Едва вздымались, жадно глотая воздух, и опадали легкие, отказали почки, пульс еле-еле прослушивался.
Отец сидел и думал о том, что бабушка всю жизнь отдавала, отдавала, отдавала себя — свою заботу, любовь, тревогу и ненавязчивую нежность — и ничего не только не требовала взамен, но и удивилась бы и смущенно замахала своими тоненькими, кожа да кости, руками с узловатыми пальцами и пожелтевшими, обломанными ногтями: не надо! Как можно даже подумать об этом?!
В бабушкиной комнате висела большая отцова фотография в старинной деревянной рамке с облупившимся темным лаком. Бабушка не сняла ее со стены и тогда, когда отец разошелся с матерью и ушел из дома. Регина, уже не раз и не два упомянутая выше материна лучшая подруга, бурно возмущалась, проводила с бабушкой долгие нервические разъяснительные беседы, требовала от матери, чтоб та не сидела сложа руки и не давала себя в обиду, мать тоже устраивала сцены, даже кричала на бабушку и плакала, но бабушка так и не убрала фотографию.
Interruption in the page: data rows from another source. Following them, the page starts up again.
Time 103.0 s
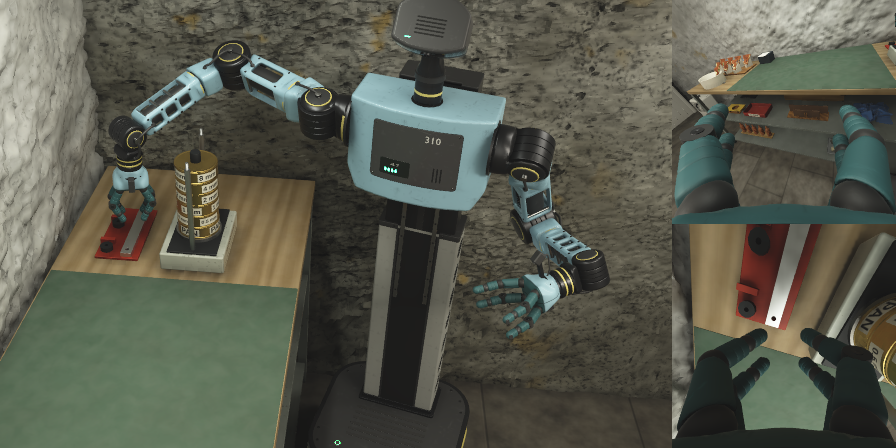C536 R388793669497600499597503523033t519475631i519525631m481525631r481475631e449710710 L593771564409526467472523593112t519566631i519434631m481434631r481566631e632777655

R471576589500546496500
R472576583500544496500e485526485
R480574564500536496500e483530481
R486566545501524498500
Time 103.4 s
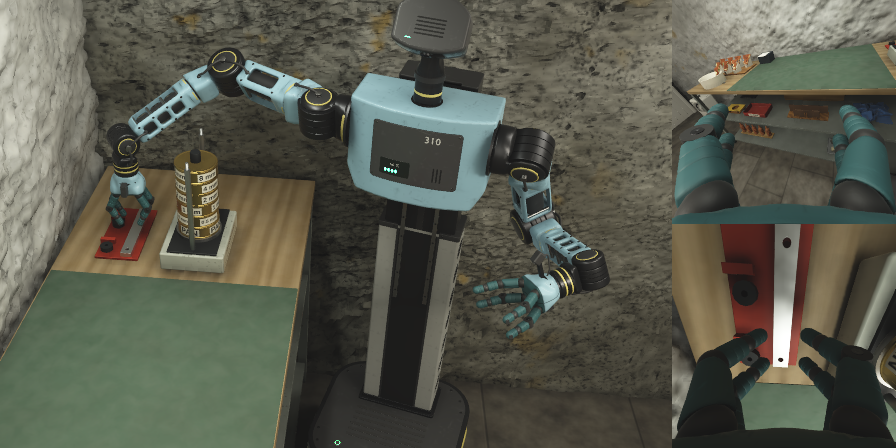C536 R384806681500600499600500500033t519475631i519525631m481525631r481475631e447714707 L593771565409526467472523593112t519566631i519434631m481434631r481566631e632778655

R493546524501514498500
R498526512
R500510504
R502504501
На ней отец был снят в давние свои годы, еще студентом и чемпионом Москвы, вскоре после того, как они с матерью поженились.
Фотограф его снял на корте, сразу после победной финальной партии, с ракеткой в руках, разгоряченного, потного, счастливого, с пестрым полотенцем вокруг сильной, молодой шеи. Отец тогда еще носил свою рыжеватую бороду и длинные прямые волосы до плеч, он их повязывал, чтоб не мешали во время игры, шерстяной ленточкой вокруг лба.
На фотографии, если бы ему дать вместо ракетки в руки топор или, скажем, меч, он был бы похож на древнерусского веселого и бойкого мастерового или ратника.
Потом, когда жизнь пошла размеренной и отмеренной на годы вперед невалкой поступью и в ней не стало уже места для мечтаний о музыке или, на худой конец, о том, чтобы стать первой ракеткой страны и выиграть, скажем, Уимблдонский турнир, он сбрил бороду, остриг волосы и из иконописного воина или мастерового превратился в обыкновенного современного, шестидесятых и семидесятых годов нашего столетия, молодого, потом — не очень молодого, а спустя — и вовсе погрузневшего, седеющего человека без особых примет.
По обеим сторонам от этой фотографии на бабушкиной стене висели еще две: отец и мать, он — в белой накрахмаленной рубашке и при узком, жгутиком, галстуке, она — в платье с подложенными по тогдашней моде ватой плечиками, в день их помолвки; вторая — Ольга восьми или девяти месяцев от роду, впервые вставшая на ножки и крепко вцепившаяся ручонками в край деревянной решетки ее детской кроватки, толстощекая, с вздернутым носиком, повязанная цветастым материным платком, — «купчиха», называла Ольгу на этой фотографии бабушка.